This commit introduces an SVE implementation of pg_popcount{32,64}.
Unlike Neon support, we need an additional configure-time check to
discover whether the compiler supports SVE intrinsics, and we need
a runtime check to find whether the current CPU supports SVE
instructions.  The SVE implementations are much faster for larger
inputs and are comparable to the Neon implementations for smaller
inputs.

Author: "Chiranmoy.Bhattacharya@fujitsu.com" <Chiranmoy.Bhattacharya@fujitsu.com>
Co-authored-by: "Malladi, Rama" <ramamalladi@hotmail.com>
Co-authored-by: "Devanga.Susmitha@fujitsu.com" <Devanga.Susmitha@fujitsu.com>
Reviewed-by: Kirill Reshke <reshkekirill@gmail.com>
Reviewed-by: John Naylor <johncnaylorls@gmail.com>
Discussion: https://postgr.es/m/010101936e4aaa70-b474ab9e-b9ce-474d-a3ba-a3dc223d295c-000000%40us-west-2.amazonses.com
Discussion: https://postgr.es/m/OSZPR01MB84990A9A02A3515C6E85A65B8B2A2%40OSZPR01MB8499.jpnprd01.prod.outlook.com
---
 config/c-compiler.m4           |  51 ++++++
 configure                      |  71 +++++++++
 configure.ac                   |   9 ++
 meson.build                    |  48 ++++++
 src/include/pg_config.h.in     |   3 +
 src/include/port/pg_bitutils.h |  17 ++
 src/port/pg_popcount_aarch64.c | 281 ++++++++++++++++++++++++++++++++-
 7 files changed, 474 insertions(+), 6 deletions(-)

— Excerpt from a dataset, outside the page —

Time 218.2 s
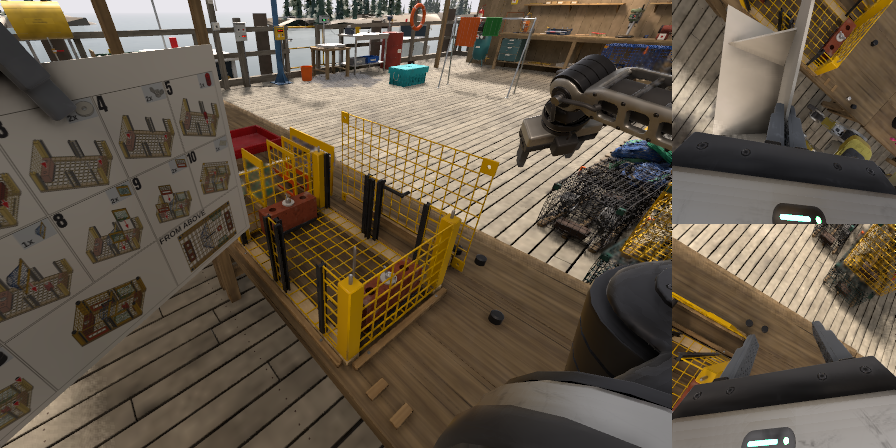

diff --git a/config/c-compiler.m4 b/config/c-compiler.m4
index 3712e81e38c..c2769b3bc21 100644
--- a/config/c-compiler.m4
+++ b/config/c-compiler.m4
@@ -708,3 +708,54 @@ if test x"$Ac_cachevar" = x"yes"; then
 fi
 undefine([Ac_cachevar])dnl
 ])# PGAC_AVX512_POPCNT_INTRINSICS
+
+# PGAC_SVE_POPCNT_INTRINSICS
+# --------------------------
+# Check if the compiler supports the SVE popcount instructions using the
+# svptrue_b64, svdup_u64, svcntb, svld1, svadd_x, svcnt_x, svaddv,
+# svwhilelt_b8, and svand_x intrinsic functions.
+#
+# If the intrinsics are supported, sets pgac_sve_popcnt_intrinsics.
+AC_DEFUN([PGAC_SVE_POPCNT_INTRINSICS],
+[define([Ac_cachevar], [AS_TR_SH([pgac_cv_sve_popcnt_intrinsics])])dnl
+AC_CACHE_CHECK([for svcnt_x], [Ac_cachevar],
+[AC_LINK_IFELSE([AC_LANG_PROGRAM([[#include <arm_sve.h>
+
+	char buf[128];
+
+	#if defined(__has_attribute) && __has_attribute (target)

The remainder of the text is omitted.